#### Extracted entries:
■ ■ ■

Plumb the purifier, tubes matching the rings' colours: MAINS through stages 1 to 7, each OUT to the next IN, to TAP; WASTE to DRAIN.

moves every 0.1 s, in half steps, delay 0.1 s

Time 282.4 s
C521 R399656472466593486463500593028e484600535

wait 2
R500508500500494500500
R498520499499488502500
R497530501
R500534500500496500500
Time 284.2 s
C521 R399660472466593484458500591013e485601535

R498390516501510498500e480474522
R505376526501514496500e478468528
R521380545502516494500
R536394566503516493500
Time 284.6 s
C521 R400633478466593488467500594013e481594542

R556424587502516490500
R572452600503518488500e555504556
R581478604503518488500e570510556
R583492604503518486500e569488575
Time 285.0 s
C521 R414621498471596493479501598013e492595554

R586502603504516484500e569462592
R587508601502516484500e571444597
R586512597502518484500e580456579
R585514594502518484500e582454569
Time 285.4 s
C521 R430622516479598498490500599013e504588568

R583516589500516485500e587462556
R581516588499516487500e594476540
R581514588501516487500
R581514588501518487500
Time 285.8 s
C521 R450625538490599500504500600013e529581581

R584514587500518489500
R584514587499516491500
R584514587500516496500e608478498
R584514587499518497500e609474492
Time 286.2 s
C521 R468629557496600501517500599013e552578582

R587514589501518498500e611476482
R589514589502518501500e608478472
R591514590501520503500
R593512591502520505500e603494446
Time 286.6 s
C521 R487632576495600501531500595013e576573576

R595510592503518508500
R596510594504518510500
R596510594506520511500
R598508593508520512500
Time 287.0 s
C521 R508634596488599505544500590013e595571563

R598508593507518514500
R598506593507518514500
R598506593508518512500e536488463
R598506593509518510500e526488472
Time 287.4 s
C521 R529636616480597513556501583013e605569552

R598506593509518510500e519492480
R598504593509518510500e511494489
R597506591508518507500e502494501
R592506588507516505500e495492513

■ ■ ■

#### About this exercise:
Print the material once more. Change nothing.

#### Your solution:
Plumb the purifier, tubes matching the rings' colours: MAINS through stages 1 to 7, each OUT to the next IN, to TAP; WASTE to DRAIN.

moves every 0.1 s, in half steps, delay 0.1 s

Time 282.4 s
C521 R399656472466593486463500593028e484600535

wait 2
R500508500500494500500
R498520499499488502500
R497530501
R500534500500496500500
Time 284.2 s
C521 R399660472466593484458500591013e485601535

R498390516501510498500e480474522
R505376526501514496500e478468528
R521380545502516494500
R536394566503516493500
Time 284.6 s
C521 R400633478466593488467500594013e481594542

R556424587502516490500
R572452600503518488500e555504556
R581478604503518488500e570510556
R583492604503518486500e569488575
Time 285.0 s
C521 R414621498471596493479501598013e492595554

R586502603504516484500e569462592
R587508601502516484500e571444597
R586512597502518484500e580456579
R585514594502518484500e582454569
Time 285.4 s
C521 R430622516479598498490500599013e504588568

R583516589500516485500e587462556
R581516588499516487500e594476540
R581514588501516487500
R581514588501518487500
Time 285.8 s
C521 R450625538490599500504500600013e529581581

R584514587500518489500
R584514587499516491500
R584514587500516496500e608478498
R584514587499518497500e609474492
Time 286.2 s
C521 R468629557496600501517500599013e552578582

R587514589501518498500e611476482
R589514589502518501500e608478472
R591514590501520503500
R593512591502520505500e603494446
Time 286.6 s
C521 R487632576495600501531500595013e576573576

R595510592503518508500
R596510594504518510500
R596510594506520511500
R598508593508520512500
Time 287.0 s
C521 R508634596488599505544500590013e595571563

R598508593507518514500
R598506593507518514500
R598506593508518512500e536488463
R598506593509518510500e526488472
Time 287.4 s
C521 R529636616480597513556501583013e605569552

R598506593509518510500e519492480
R598504593509518510500e511494489
R597506591508518507500e502494501
R592506588507516505500e495492513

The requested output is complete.